Can you please share the assertion message and stack trace?

tjruwase avatar May 22 '23 16:05 tjruwase

Please try https://github.com/bigscience-workshop/Megatron-DeepSpeed/blob/main/run_bf16.sh or the equivalent run_fp16.sh

tjruwase avatar May 22 '23 16:05 tjruwase

ok, I will have a try. on the other hand, I cannot find BF16Optimizer mentioned at https://huggingface.co/blog/zh/bloom-megatron-deepspeed#bf16optimizer, could you give me some tips?

etoilestar avatar May 22 '23 17:05 etoilestar

https://github.com/microsoft/DeepSpeed/blob/master/deepspeed/runtime/bf16_optimizer.py

tjruwase avatar May 22 '23 17:05 tjruwase

I met the same problem when I was following the "start_fast.md".I want to know how to solve the question,Thank you!

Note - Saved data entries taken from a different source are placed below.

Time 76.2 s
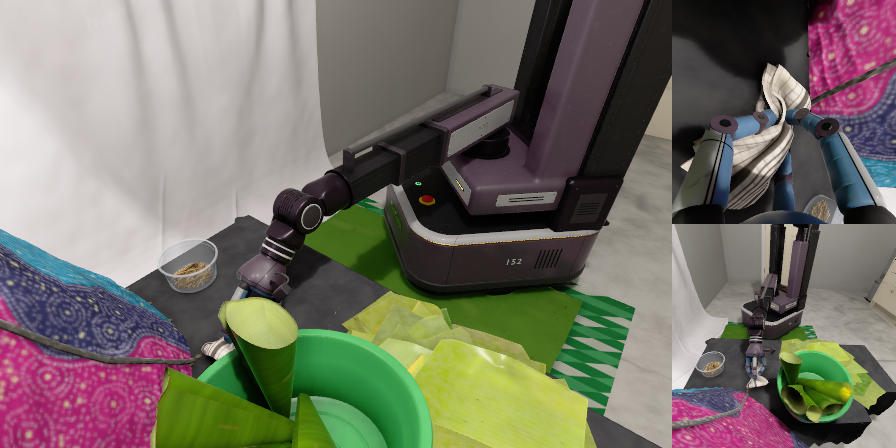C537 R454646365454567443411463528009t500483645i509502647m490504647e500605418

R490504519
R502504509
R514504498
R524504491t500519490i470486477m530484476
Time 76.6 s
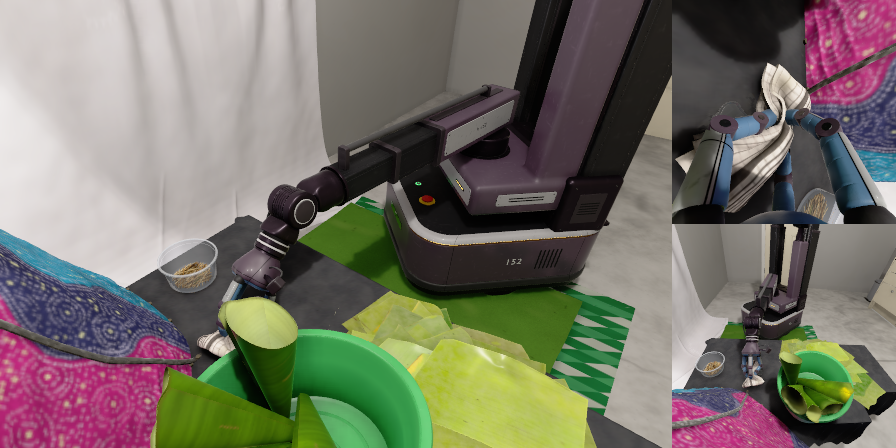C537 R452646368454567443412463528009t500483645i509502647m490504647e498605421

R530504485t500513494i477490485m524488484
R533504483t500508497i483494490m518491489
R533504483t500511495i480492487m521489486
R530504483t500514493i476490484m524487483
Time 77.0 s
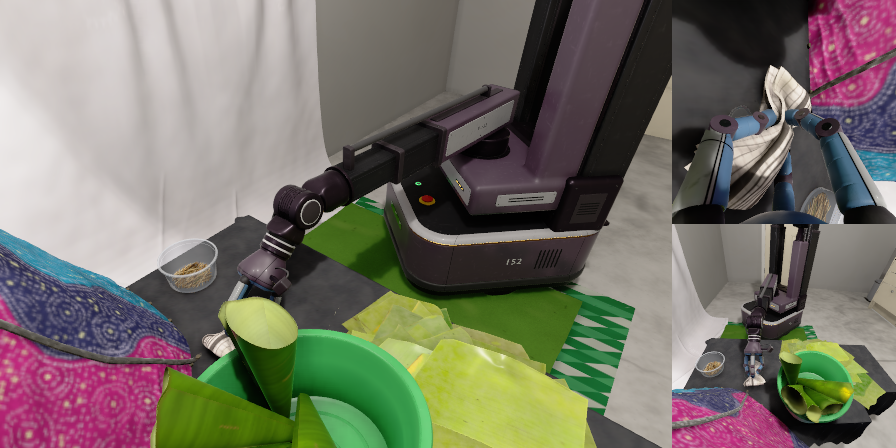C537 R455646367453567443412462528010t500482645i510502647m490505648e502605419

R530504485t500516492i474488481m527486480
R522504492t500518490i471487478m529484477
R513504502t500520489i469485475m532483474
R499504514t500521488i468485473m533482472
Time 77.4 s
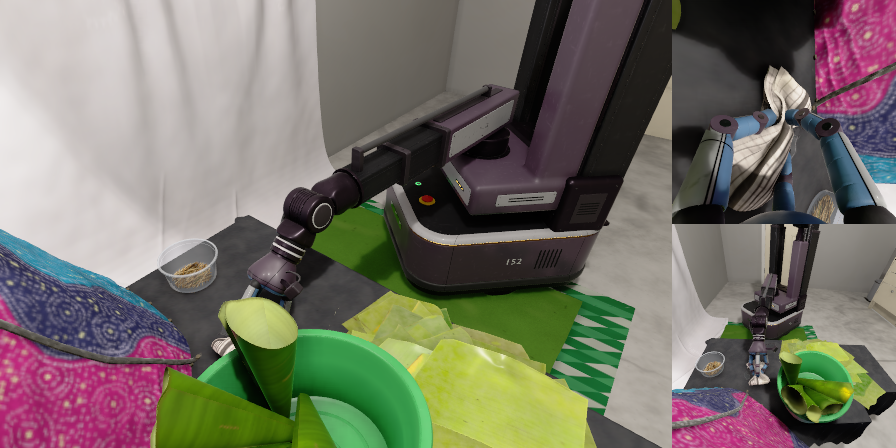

hymie122 avatar Jun 06 '23 06:06 hymie122

comment line 429 args=args in megatron/training.py will solve this problem.

model, optimizer, _, lr_scheduler = deepspeed.initialize(
    model=model[0],
    optimizer=optimizer,
    lr_scheduler=lr_scheduler,
    config=config,
    #args=args,
)

AoZhang avatar Jun 13 '23 09:06 AoZhang

deepspeed.initialize can't be given both config and args.deepspeed_config, you should remove one of them.

murphypei avatar Jun 27 '23 04:06 murphypei

comment line 429 args=args in megatron/training.py will solve this problem.

model, optimizer, _, lr_scheduler = deepspeed.initialize(
    model=model[0],
    optimizer=optimizer,
    lr_scheduler=lr_scheduler,
    config=config,
    #args=args,
)

jesus!!!!!!

divisionblur avatar May 16 '24 00:05 divisionblur